The man in charge of the Department of Health’s interim deal with CSC says it wants to normalise the health IT market and expects no more than 20 trusts to take Lorenzo under the new agreement.

In an exclusive interview with EHI, the senior responsible owner for local service provider programmes at the DH, Tim Donohoe, went into never-released- before detail about the deal.

He also promised a more transparent approach moving forward.

CSC was the local service provider for the North Midlands and East of England under NPfIT, but was locked in a long renegotiation of its contract after the fourth ‘early adopter’ site for its electronic patient record system pulled out in 2011.

A revised deal, announced last September, removed the company’s exclusive right as IT provider in the NME, but promised central funding for the Lorenzo software and deployment support if a trust could develop a “robust business case” that was approved by an NME Programme Board.

The first four trusts to take Lorenzo have now been approved by the board.

Donohoe said the interim deal was legally binding and had changed the market from CSC having an exclusive hold on two thirds of NME trusts, to an open market where he expected no more than 20 trusts to sign-up for the company’s EPR.

“We’ve taken a big step to open up the market and yes there is a short term impact, but hopefully over time there will be a new equilibrium as suppliers find that trusts aren’t necessarily looking for the CSC solution,” said Donohoe.

Four or five trusts had looked closely at the deal and decided Lorenzo was not a good fit for them.

“Twenty is the magic number in my head and I’ve been telling all the other suppliers that I think this is the maximum they [CSC] can end up with,” added Donohoe.

He said the “pot of money” allocated for additional support could cover up to 22 trusts, but the funding position would be reviewed after 15 signed up.

“If we get to 22 and all the money for the additional funding has gone, trusts will be entering into further deployments of Lorenzo on the basis that there is only central funding for service and deployment.”

Donohoe emphasised that the DH was not pushing the system on trusts.

“An important thing for me is that we are not here to promote Lorenzo or to promote CSC,” he said.

“A message I’m keen to get out to trusts is that getting funding isn’t that easy, so don’t abandon procurements because you think you will get something from this deal.”

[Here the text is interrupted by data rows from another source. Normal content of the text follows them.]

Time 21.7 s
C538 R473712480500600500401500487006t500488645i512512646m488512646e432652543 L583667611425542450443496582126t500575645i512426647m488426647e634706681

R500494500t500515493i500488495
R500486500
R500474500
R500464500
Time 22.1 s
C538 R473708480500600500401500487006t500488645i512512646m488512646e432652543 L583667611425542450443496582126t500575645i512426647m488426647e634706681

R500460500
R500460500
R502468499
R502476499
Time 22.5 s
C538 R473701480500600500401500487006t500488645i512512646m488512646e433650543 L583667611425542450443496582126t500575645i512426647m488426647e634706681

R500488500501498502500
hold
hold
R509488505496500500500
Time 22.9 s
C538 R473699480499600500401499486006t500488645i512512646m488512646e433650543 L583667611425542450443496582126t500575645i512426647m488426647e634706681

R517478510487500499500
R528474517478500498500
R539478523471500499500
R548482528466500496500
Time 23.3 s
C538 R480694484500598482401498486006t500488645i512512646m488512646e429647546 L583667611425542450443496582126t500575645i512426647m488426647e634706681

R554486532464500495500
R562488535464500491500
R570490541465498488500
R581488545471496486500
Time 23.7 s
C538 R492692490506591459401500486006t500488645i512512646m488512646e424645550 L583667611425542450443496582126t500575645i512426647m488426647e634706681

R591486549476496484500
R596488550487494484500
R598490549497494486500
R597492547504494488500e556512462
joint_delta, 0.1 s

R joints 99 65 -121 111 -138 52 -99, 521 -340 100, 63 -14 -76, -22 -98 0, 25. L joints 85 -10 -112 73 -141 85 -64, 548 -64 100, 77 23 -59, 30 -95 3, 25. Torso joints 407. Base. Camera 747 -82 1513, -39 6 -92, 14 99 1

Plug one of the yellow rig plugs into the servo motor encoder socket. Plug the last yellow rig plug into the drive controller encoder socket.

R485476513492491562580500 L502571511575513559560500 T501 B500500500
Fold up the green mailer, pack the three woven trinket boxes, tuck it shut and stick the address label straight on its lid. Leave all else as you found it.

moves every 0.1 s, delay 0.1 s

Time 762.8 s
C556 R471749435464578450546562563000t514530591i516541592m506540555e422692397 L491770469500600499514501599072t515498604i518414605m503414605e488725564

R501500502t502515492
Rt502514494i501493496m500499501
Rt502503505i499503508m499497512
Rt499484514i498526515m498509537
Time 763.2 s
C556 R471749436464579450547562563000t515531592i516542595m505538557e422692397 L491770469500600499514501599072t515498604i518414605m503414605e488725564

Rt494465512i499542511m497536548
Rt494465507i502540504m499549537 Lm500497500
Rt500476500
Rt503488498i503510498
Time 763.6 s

Derby Hospitals NHS Foundation Trust and Tameside Hospital NHS Foundation Trust had their business cases approved by the NME Programme Board in March and Walsall Healthcare NHS Trust and The George Eliot Hospital NHS Trust had their cases approved last week.

Donohoe said these first four trusts would be a “test bed” to make sure the deployment timescale set by CSC was doable.

“We didn’t agree with CSC’s estimations of how quickly things could be done and so we’re using the first four as a means of testing what they think they can do,” he explained.

The Ipswich Hospital NHS Trust was due to present its business case to the Programme Board last week, but the process was delayed while the case underwent a due diligence review. If approved, the trust expects to receive £14m in funding for deployment and service costs.

Donohoe said the DH wanted to make sure Lorenzo was a viable solution for trusts and that CSC did not take on more than it could handle.

“The idea that trusts would have to make a business case didn’t exist under the previous arrangement,” he said.

“That business case has to be approved both on trust board level and then again at the DH programme board level in order to make sure that the business case makes sense and that the investment is worthwhile, and secondly that CSC are not overcommitted.”

The government expected trusts to show a return on investment of around 250%.

Donohoe said that funding would vary from trust to trust and they would only be paid after costs were incurred.